From 05a7707b5cddbf8d02d7fe647b712a748eb78ca8 Mon Sep 17 00:00:00 2001
From: Chris Austen <causten@users.noreply.github.com>
Date: Tue, 19 Mar 2024 11:54:03 -0400
Subject: [PATCH] Fixes to parse DynamicQuantizeLinear (#2896) (#2905)

---
 src/onnx/parse_dynamicquantizelinear.cpp      | 44 +++++++++----------
 .../parse/dynamicquantizelinear_2d_test.cpp   | 34 ++++++++------
 2 files changed, 42 insertions(+), 36 deletions(-)

diff --git a/src/onnx/parse_dynamicquantizelinear.cpp b/src/onnx/parse_dynamicquantizelinear.cpp
index d945600f02f..8041d09eb8c 100644
--- a/src/onnx/parse_dynamicquantizelinear.cpp
+++ b/src/onnx/parse_dynamicquantizelinear.cpp
@@ -1,7 +1,7 @@
 /*
  * The MIT License (MIT)
  *
- * Copyright (c) 2015-2023 Advanced Micro Devices, Inc. All rights reserved.

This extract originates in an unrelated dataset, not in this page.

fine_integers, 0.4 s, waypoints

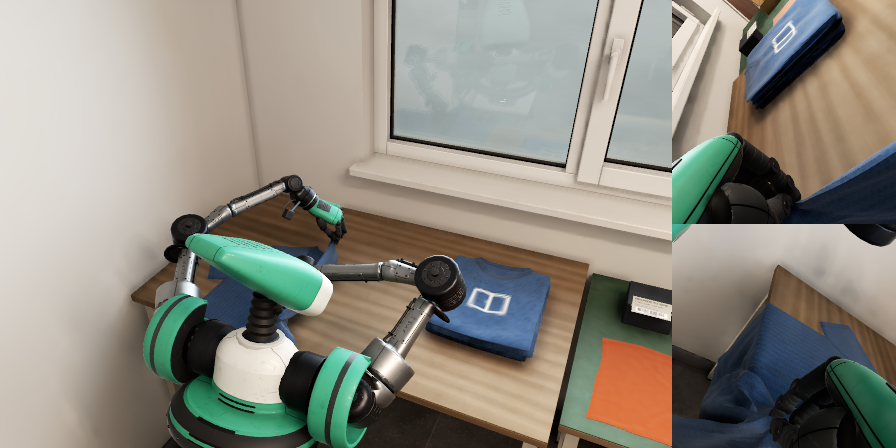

+ * Copyright (c) 2015-2024 Advanced Micro Devices, Inc. All rights reserved.
  *
  * Permission is hereby granted, free of charge, to any person obtaining a copy
  * of this software and associated documentation files (the "Software"), to deal
@@ -98,30 +98,31 @@ struct parse_dynamicquantizelinear : op_parser<parse_dynamicquantizelinear>
         if(x_shape.dynamic())
             MIGRAPHX_THROW("DYNAMICQUANTIZELINEAR: dynamic shapes are not supported");
 
-        auto x_reshaped =
-            (x_shape.lens().size() == 1)
-                ? x
-                : info.add_instruction(
-                      migraphx::make_op("reshape", {{"dims", {x_shape.elements()}}}), x);
-
         auto lit_0 = info.add_literal(migraphx::literal{migraphx::shape{x_type}, {0}});
-        x_reshaped =
-            info.add_instruction(migraphx::make_op("concat", {{"axis", 0}}), x_reshaped, lit_0);
 
         // 1. Computing y_scale
         // Note: currently, DynamicQuantizeLinear only has uint8 quantization:
-        const auto x_max = std::numeric_limits<uint8_t>::max();
-        const auto x_min = std::numeric_limits<uint8_t>::min();
-
-        auto q_range =
-            info.add_literal(migraphx::literal{migraphx::shape{x_type}, {x_max - x_min}});
+        const auto type_max = std::numeric_limits<uint8_t>::max();
+        const auto type_min = std::numeric_limits<uint8_t>::min();
+        std::vector<size_t> axes(x_shape.lens().size());
+        std::iota(axes.begin(), axes.end(), 0);
 
         // maximum(0, max(x))
-        auto max_x =
-            info.add_instruction(migraphx::make_op("reduce_max", {{"axes", {0}}}), x_reshaped);
+        auto reduce_max_x =
+            info.add_instruction(migraphx::make_op("reduce_max", {{"axes", axes}}), x);
+        auto max_x = info.add_common_op("max", lit_0, reduce_max_x);
+
         // minimum(0, min(x))
-        auto min_x =
-            info.add_instruction(migraphx::make_op("reduce_min", {{"axes", {0}}}), x_reshaped);
+        auto reduce_min_x =
+            info.add_instruction(migraphx::make_op("reduce_min", {{"axes", axes}}), x);
+        auto min_x = info.add_common_op("min", lit_0, reduce_min_x);
+
+        auto q_range = info.add_literal(migraphx::literal{
+            migraphx::shape{x_type, max_x->get_shape().lens()}, {type_max - type_min}});
+        auto q_min   = info.add_literal(
+            migraphx::literal{migraphx::shape{x_type, max_x->get_shape().lens()}, {type_min}});
+        auto q_max = info.add_literal(
+            migraphx::literal{migraphx::shape{x_type, max_x->get_shape().lens()}, {type_max}});
 
         // y_scale = (maximum(0, max(x)) - minimum(0, min(x))) / (qmax - qmin)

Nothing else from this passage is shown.